What Applications Have D-Wave Customers Developed?

D-Wave™ customers have, so far, pursued more than 200 early quantum applications on the D‑Wave quantum computer across a range of disciplines.

Check out our recent video showing what our customers have to say regarding applications they are developing on the D-Wave system:

Some examples are provided below; for a more extensive list, see the D-Wave website.

Optimization  

Imagine you are building a house, and have a list of things you want to have in your house, but you can’t afford everything on your list because you are constrained by a budget. What you really want to work out is the combination of items which gives you the best value for your money.

This is an example of a optimization problem, where you are trying to find the best combination of things given some constraints. While problems with only a few choices are easy, as the number of choices grows, they quickly get very hard to solve optimally. With just 270 on/off switches, there are more possible combinations than atoms in the universe!

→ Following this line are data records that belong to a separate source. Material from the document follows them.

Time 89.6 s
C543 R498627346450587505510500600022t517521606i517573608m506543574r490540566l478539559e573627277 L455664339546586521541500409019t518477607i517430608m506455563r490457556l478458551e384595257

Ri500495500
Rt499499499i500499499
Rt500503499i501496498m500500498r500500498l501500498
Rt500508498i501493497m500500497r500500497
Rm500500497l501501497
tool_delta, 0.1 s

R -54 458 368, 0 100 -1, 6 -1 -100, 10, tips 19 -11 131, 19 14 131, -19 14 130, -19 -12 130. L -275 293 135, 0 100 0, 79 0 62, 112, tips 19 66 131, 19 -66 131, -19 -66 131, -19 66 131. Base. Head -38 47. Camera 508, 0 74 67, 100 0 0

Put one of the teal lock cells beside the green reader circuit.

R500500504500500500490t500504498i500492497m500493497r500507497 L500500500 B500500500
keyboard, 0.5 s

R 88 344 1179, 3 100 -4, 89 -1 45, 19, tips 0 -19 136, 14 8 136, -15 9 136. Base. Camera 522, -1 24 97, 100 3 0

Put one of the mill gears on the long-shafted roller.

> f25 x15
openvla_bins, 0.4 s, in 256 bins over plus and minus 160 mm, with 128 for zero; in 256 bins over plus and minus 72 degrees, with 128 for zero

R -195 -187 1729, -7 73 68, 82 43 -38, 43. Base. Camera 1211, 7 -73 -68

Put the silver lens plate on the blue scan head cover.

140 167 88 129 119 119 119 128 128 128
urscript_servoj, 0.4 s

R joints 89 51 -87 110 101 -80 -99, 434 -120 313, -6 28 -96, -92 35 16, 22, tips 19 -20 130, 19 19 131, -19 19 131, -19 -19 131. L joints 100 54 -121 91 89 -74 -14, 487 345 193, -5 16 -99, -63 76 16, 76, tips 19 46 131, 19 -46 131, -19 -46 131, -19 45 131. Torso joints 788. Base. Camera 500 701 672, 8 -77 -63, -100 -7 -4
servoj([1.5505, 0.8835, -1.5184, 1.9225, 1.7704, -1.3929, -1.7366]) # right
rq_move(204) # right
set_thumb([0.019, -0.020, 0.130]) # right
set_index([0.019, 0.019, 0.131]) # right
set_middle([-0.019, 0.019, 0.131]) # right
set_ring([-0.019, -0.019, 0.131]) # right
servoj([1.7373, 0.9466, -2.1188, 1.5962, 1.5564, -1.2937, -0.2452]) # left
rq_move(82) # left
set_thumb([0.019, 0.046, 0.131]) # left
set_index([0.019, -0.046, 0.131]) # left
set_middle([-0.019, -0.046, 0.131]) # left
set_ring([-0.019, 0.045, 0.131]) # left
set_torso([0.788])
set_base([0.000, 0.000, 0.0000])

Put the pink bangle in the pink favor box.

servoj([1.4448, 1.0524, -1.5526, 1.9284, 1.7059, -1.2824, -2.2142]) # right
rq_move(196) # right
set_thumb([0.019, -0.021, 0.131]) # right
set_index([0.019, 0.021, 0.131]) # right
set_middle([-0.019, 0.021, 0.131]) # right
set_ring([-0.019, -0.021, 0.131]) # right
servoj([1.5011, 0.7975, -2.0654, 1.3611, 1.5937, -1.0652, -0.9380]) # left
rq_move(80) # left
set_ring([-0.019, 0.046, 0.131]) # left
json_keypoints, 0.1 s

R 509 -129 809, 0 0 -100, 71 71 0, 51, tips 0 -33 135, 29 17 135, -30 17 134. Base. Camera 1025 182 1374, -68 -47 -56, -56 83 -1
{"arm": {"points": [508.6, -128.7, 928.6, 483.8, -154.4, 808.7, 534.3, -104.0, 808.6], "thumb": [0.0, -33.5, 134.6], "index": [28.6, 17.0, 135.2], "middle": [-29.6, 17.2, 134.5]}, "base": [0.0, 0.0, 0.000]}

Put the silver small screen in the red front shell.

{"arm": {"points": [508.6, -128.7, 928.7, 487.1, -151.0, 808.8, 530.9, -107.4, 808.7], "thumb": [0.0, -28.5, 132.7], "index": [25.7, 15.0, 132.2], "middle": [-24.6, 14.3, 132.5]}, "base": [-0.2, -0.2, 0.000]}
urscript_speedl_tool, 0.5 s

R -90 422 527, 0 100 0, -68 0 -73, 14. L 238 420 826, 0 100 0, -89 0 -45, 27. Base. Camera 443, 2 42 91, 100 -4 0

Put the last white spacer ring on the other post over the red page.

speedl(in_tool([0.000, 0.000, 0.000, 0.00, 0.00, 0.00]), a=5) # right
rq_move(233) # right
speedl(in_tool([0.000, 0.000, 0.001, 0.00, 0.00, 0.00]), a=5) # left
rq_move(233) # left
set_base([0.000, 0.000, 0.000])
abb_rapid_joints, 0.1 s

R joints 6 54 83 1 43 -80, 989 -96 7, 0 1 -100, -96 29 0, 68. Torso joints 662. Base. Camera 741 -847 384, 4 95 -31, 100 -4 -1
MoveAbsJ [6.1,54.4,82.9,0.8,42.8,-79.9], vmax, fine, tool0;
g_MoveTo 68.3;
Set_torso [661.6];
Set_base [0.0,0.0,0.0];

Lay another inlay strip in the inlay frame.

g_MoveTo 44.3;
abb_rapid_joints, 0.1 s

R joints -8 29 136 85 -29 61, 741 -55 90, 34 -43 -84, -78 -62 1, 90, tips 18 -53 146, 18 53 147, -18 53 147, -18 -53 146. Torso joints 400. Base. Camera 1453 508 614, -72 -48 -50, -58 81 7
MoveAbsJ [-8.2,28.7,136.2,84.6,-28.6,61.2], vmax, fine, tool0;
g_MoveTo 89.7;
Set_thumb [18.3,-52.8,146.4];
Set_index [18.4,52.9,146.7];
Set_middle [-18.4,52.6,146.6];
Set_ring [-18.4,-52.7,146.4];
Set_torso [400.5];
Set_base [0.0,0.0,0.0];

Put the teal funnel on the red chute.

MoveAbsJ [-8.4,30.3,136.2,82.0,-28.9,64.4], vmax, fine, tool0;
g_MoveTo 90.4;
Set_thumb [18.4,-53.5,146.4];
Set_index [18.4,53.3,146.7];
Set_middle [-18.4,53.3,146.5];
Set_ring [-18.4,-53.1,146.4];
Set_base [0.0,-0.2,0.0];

These types of optimization problems exist in many different domains, such as systems design, mission planning, airline scheduling, financial analysis, web search, and cancer radiotherapy. They are some of the most complex problems in the world, with potentially enormous benefits to businesses, people and science if optimal solutions can be readily computed.

Example: Volkswagen Group: Optimizing taxi travel time through Beijing

Volkswagen was the first car manufacturer to use a quantum computer to calculate traffic flows. Their scientists did a research project for traffic flow optimization. Using data from 10,000 taxis in Bejing, they programmed an algorithm to optimize the travel time of taxis in the city.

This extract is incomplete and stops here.